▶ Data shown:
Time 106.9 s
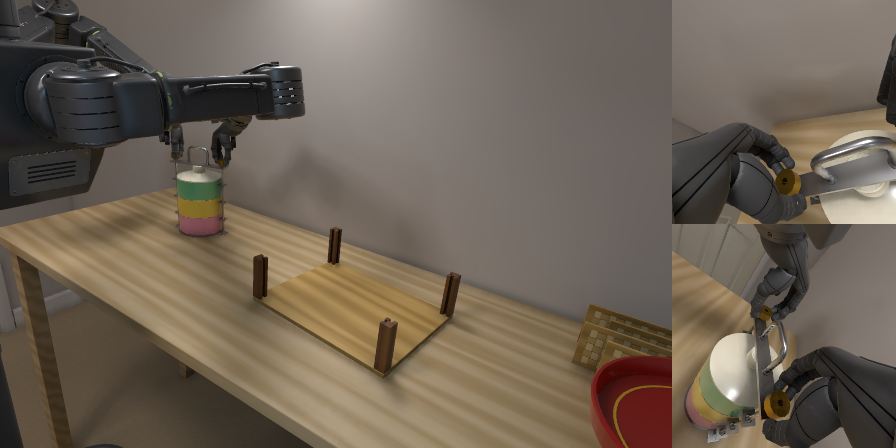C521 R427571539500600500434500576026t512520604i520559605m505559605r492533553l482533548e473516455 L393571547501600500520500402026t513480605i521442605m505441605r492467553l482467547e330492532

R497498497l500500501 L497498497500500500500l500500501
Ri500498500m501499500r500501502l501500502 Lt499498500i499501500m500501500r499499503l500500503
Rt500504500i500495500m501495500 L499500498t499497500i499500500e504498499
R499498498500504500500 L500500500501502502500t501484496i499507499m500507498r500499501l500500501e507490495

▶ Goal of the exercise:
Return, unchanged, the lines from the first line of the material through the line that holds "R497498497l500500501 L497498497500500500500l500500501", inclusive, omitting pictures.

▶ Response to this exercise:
Time 106.9 s
C521 R427571539500600500434500576026t512520604i520559605m505559605r492533553l482533548e473516455 L393571547501600500520500402026t513480605i521442605m505441605r492467553l482467547e330492532

R497498497l500500501 L497498497500500500500l500500501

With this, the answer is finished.